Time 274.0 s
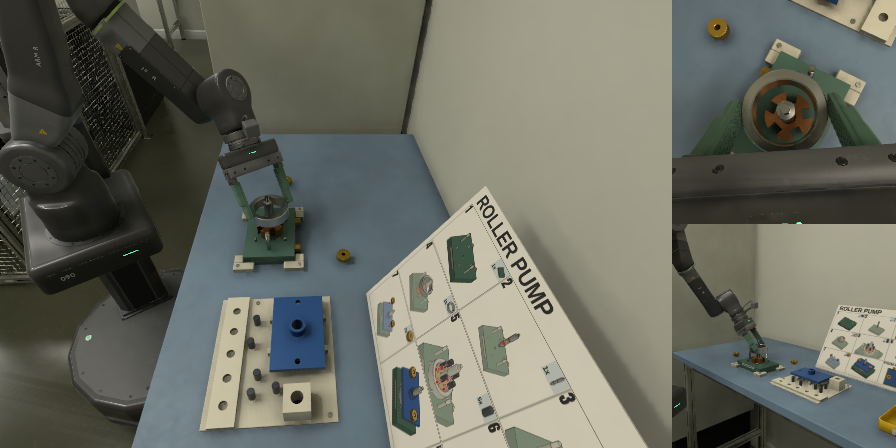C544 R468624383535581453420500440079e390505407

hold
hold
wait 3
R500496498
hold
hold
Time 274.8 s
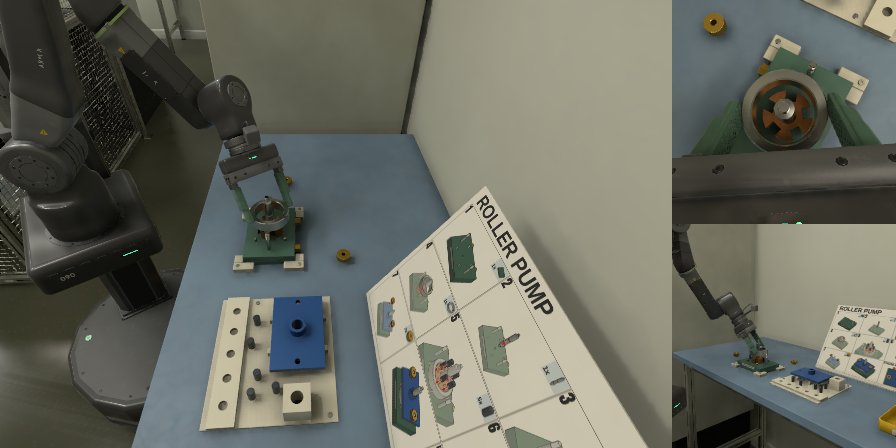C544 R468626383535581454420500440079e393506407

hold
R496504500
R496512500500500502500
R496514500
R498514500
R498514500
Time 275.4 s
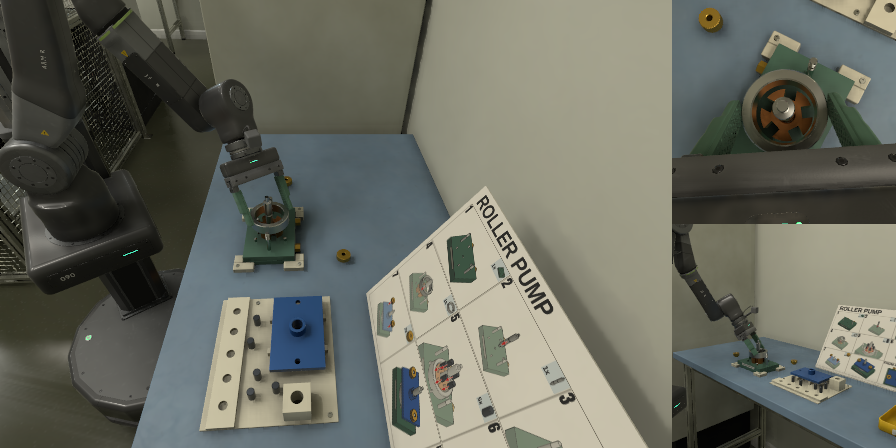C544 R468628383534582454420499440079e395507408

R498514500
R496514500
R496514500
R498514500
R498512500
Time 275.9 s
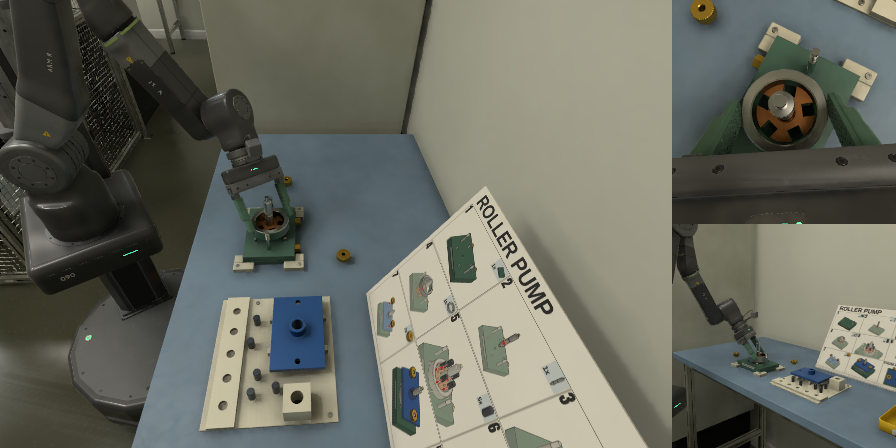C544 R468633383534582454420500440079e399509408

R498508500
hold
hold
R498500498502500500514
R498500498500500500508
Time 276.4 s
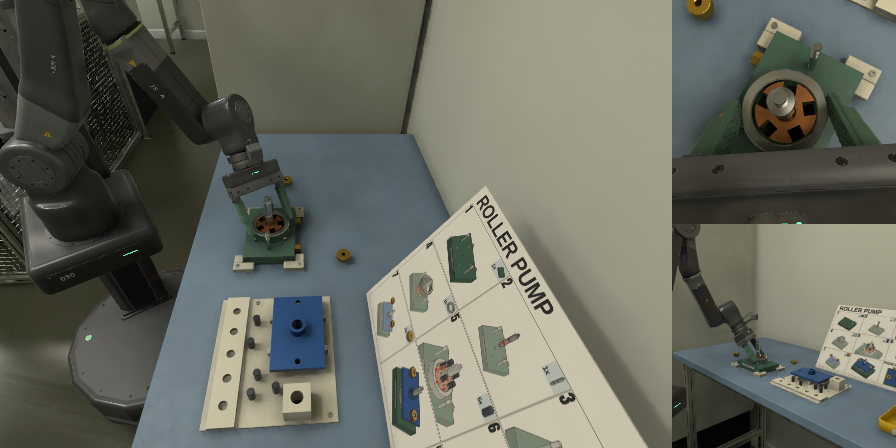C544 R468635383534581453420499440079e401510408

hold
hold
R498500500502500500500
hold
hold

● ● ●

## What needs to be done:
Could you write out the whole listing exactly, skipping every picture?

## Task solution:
Time 274.0 s
C544 R468624383535581453420500440079e390505407

hold
hold
wait 3
R500496498
hold
hold
Time 274.8 s
C544 R468626383535581454420500440079e393506407

hold
R496504500
R496512500500500502500
R496514500
R498514500
R498514500
Time 275.4 s
C544 R468628383534582454420499440079e395507408

R498514500
R496514500
R496514500
R498514500
R498512500
Time 275.9 s
C544 R468633383534582454420500440079e399509408

R498508500
hold
hold
R498500498502500500514
R498500498500500500508
Time 276.4 s
C544 R468635383534581453420499440079e401510408

hold
hold
R498500500502500500500
hold
hold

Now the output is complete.